Some people use the same numbers all the time. They believe that the more often they fail to win, the better the chance of hitting the jackpot next time. Playing Lotto become an obsession and some people will not go on holidays without making arrangements to play in advance. Research shows that gamblers never lose, they just miss out on winning.
"From the psychological point of view," Carey added, "playing the Lotto is an example of operant conditioning using variable reinforcement. In other words, people will keep repeating an action if it's rewarded on an unpredictable basis. Getting three numbers right is a reward as is finding that your local shop is a winner. They keep going, in hope."

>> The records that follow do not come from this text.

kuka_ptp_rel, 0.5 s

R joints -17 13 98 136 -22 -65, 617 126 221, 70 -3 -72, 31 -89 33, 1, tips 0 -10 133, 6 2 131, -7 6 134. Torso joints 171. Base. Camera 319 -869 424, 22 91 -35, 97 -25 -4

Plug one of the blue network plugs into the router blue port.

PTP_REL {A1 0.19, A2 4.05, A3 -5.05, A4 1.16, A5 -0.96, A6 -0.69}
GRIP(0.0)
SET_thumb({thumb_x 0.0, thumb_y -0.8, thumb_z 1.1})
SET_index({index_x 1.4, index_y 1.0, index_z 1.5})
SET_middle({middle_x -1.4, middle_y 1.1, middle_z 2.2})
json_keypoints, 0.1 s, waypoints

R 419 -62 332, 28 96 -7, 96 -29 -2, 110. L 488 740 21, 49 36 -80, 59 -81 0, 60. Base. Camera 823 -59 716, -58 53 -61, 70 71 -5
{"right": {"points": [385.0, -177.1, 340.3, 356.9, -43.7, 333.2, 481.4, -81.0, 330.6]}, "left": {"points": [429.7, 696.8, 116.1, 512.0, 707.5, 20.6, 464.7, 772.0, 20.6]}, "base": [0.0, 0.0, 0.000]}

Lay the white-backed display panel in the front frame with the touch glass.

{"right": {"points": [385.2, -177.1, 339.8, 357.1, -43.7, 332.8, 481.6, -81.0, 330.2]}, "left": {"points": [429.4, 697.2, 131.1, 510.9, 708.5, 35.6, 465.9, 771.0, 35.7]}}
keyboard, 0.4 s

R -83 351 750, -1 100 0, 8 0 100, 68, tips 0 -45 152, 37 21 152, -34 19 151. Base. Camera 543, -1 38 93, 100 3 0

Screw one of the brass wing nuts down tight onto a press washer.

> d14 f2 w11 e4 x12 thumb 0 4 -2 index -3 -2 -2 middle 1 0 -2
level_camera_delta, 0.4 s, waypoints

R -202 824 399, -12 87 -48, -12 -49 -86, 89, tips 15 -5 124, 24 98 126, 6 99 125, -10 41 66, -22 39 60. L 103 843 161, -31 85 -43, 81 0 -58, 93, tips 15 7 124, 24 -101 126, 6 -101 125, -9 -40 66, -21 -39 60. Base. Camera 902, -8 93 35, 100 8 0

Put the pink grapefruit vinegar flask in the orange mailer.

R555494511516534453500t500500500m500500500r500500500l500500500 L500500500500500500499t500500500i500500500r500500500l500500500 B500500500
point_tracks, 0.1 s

The rule of thumb for lotteries is that two per cent of revenue is allowed for marketing, so the annual budget is about €8m. The brand enjoys useful TV exposure on RTE. The Big Money scratch card and Saturday night game show presented by Laura Woods replaced Winning Streak for the summer. The lottery funds the prizes and RTE produces the show.
The National Lottery is 80 per cent controlled by An Post and has its own board. The company has a seven-year licence this time round as it was extended by two years. The contract expires at the end of 2010. Last time round, there were no other contenders for the franchise. Ireland is ranked 19th in the international table of lottery-spending nations.